経験則として、ブロックするオペレーティング システムの通知がバックグラウンド作業のルートにある場合にのみ、スレッドを使用します。 イベント上のメイン スレッドをブロックするのは実用的ではないため、このような場合にはスレッドが最適なソリューションです。
また、スレッドは通信問題を引き起こす場合があります。 メッセージのリストまたは共有メモリの割り当てと使用によって、スレッド間の通信リンクを管理する必要があります。 通信リンクの管理には、競合状態やデッドロック問題を回避するために、通常は同期が必要です。 この複雑さのせいで、バグやパフォーマンスの問題が簡単に生じ得ます。

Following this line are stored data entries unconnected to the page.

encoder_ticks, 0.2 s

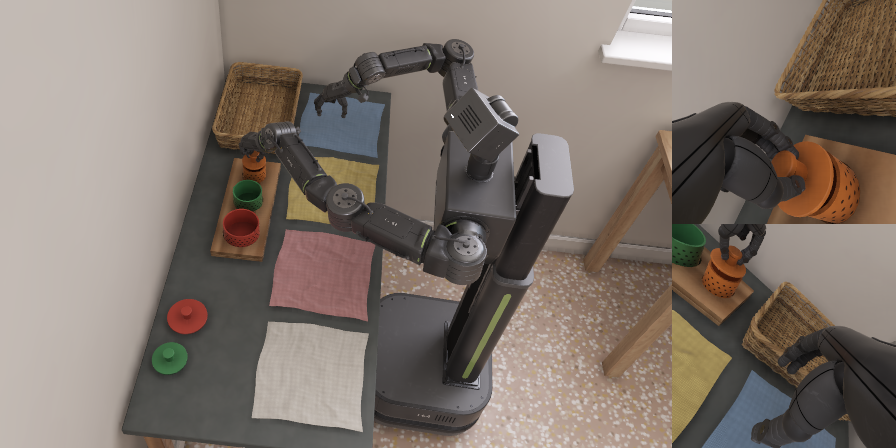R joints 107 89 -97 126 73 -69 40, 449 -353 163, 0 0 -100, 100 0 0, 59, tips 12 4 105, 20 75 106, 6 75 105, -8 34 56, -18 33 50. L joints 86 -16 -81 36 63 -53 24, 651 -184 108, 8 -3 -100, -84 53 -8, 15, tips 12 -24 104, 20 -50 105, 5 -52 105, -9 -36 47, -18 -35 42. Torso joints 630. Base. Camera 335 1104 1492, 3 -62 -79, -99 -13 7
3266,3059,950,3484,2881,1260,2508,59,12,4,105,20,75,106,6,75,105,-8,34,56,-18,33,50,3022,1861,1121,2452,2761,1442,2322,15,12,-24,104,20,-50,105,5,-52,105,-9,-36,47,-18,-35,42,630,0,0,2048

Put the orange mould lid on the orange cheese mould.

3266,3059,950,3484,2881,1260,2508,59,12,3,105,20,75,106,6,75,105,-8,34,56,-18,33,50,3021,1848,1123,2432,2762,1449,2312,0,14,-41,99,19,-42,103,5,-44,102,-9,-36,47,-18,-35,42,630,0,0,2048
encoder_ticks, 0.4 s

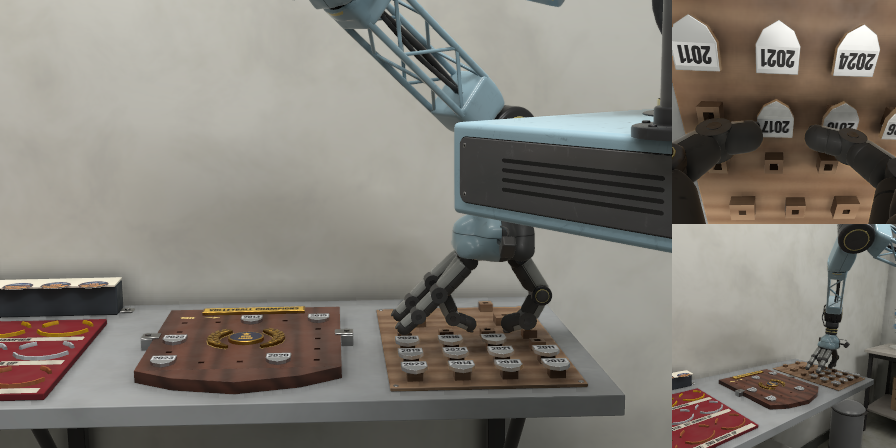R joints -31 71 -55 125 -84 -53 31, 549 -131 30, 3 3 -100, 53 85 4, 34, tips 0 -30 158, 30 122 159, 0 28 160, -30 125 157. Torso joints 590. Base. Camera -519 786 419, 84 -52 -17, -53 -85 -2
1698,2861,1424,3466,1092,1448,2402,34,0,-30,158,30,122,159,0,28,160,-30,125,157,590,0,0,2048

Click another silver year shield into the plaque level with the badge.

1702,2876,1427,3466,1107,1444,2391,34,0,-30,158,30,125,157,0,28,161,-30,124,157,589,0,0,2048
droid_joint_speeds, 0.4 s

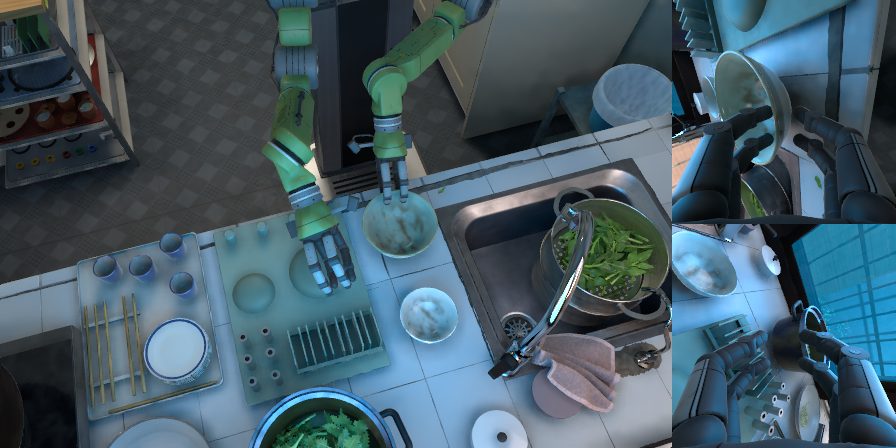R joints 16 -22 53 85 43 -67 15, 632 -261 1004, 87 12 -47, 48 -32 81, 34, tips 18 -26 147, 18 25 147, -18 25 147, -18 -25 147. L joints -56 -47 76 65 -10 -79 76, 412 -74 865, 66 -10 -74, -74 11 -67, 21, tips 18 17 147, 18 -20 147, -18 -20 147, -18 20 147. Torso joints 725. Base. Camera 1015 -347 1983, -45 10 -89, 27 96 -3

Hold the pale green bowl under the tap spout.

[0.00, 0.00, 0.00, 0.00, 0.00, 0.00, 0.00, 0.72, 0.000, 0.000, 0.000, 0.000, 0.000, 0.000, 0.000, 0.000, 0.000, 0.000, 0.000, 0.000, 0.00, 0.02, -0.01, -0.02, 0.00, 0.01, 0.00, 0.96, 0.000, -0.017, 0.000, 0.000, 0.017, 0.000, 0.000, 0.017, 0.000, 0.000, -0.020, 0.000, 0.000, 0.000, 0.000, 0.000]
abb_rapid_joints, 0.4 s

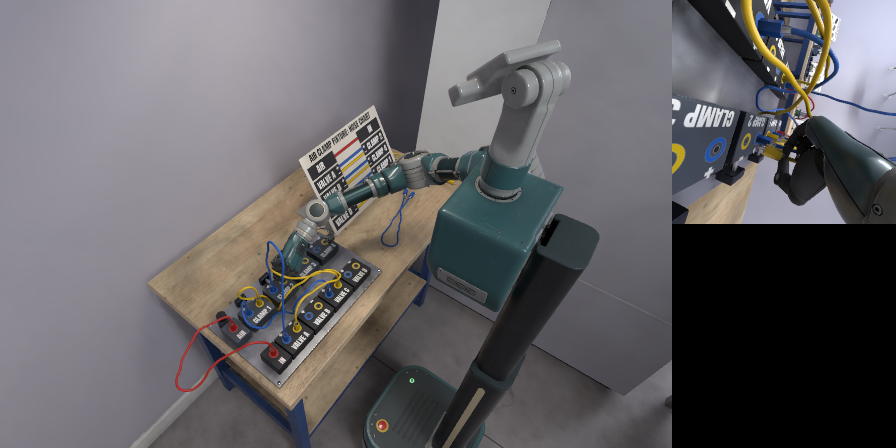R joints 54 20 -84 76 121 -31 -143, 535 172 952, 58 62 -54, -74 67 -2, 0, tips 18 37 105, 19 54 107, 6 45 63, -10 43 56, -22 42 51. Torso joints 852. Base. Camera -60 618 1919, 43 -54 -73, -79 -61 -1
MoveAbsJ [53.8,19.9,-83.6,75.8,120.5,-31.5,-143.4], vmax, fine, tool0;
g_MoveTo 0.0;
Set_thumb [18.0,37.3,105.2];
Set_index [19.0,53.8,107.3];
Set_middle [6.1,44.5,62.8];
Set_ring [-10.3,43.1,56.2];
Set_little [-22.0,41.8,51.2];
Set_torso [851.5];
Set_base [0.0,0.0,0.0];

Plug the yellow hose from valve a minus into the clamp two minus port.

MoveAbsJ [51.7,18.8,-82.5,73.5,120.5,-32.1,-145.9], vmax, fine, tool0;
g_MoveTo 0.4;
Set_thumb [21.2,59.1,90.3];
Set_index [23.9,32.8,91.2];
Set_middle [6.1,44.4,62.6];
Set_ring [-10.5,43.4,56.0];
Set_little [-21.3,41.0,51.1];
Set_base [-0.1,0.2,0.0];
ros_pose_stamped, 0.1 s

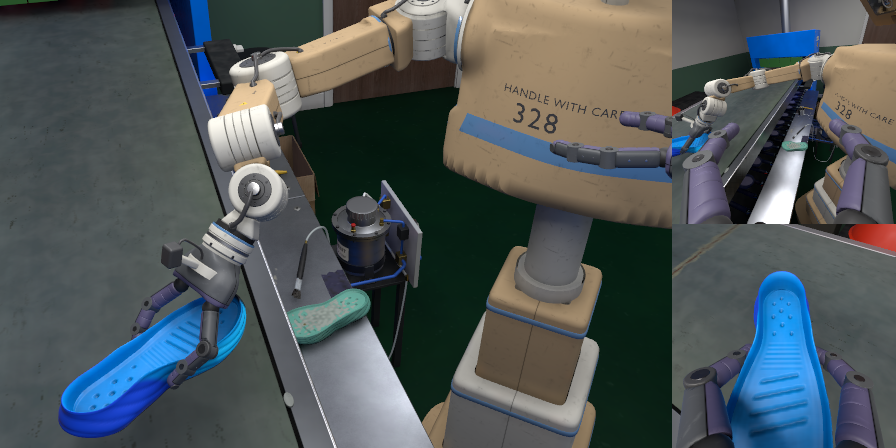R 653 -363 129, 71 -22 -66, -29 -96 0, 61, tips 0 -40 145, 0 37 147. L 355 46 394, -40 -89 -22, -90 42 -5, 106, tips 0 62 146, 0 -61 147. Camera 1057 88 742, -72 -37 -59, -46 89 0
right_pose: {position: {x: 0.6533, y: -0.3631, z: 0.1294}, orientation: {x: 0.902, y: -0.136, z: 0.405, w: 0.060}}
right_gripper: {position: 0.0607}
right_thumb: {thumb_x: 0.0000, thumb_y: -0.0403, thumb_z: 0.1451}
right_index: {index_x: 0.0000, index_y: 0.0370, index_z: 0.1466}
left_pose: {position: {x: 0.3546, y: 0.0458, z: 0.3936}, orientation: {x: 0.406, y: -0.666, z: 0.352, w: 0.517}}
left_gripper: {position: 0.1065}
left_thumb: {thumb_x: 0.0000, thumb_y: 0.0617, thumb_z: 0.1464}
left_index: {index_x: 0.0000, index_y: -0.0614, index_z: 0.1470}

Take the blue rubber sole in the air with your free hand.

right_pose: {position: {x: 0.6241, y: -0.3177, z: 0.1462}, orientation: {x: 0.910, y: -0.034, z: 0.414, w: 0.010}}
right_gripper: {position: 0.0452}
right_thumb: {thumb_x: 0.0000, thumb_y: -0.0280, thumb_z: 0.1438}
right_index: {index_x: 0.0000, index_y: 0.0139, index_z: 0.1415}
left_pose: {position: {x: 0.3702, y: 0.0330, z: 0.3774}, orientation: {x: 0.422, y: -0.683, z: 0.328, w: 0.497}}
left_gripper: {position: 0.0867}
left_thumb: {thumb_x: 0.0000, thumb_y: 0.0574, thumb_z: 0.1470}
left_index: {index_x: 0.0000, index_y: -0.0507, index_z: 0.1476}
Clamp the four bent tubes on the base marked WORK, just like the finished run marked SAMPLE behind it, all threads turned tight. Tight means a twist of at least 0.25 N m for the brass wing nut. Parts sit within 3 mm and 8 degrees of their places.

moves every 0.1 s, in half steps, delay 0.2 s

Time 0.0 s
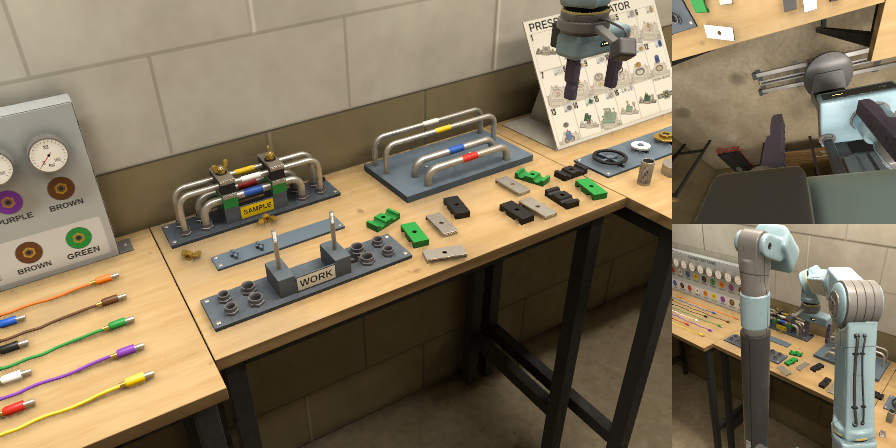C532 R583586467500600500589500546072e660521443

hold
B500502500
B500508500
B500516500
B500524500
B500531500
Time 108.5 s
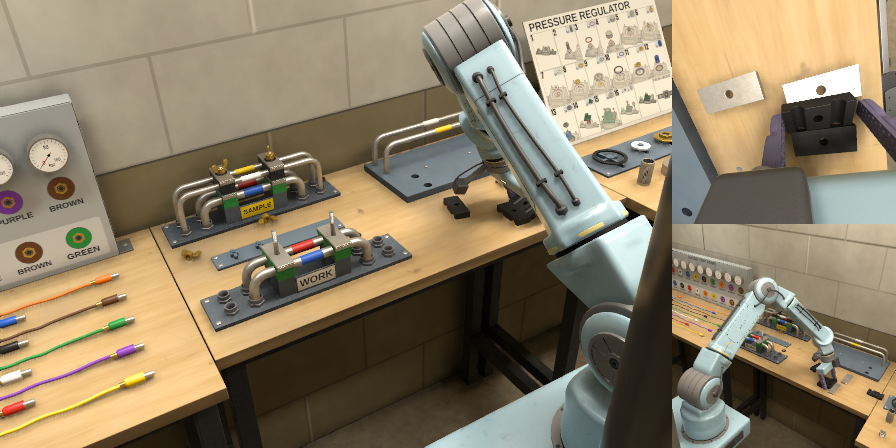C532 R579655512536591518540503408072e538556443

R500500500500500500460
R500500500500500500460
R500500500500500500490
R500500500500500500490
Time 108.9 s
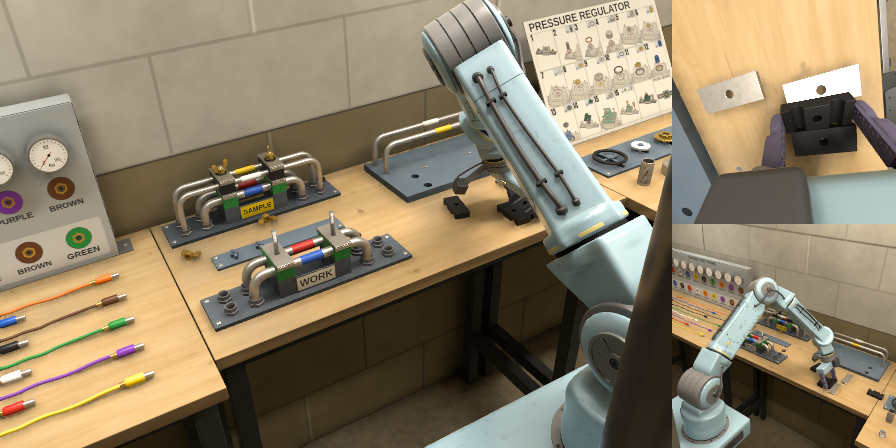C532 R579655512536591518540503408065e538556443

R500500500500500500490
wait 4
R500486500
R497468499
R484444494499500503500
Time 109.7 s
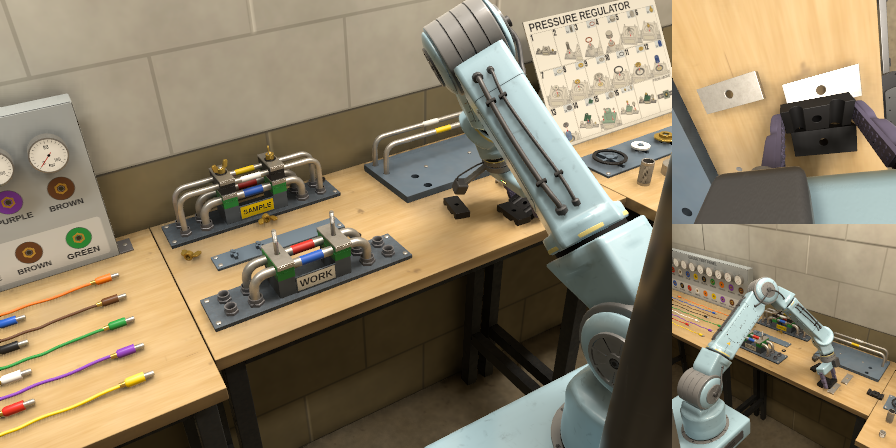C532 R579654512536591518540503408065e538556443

詳細については、「アイドリング ループ処理」とマルチスレッドに関する記事を参照してください。
小さな作業セット
作業セットが小さいと、参照場所が向上し、ページ フォールトが少なくなり、キャッシュ ヒットが増えます。 プロセス作業セットは、オペレーティング システムが参照場所を測定するために直接提供する最も近いメトリックです。
作業セットの上限と下限を設定するには、
SetProcessWorkingSetSize
を使用します。作業セットの上限と下限を取得するには、
GetProcessWorkingSetSize
を使用します。作業セットのサイズを表示するには、Spy++ を使用します。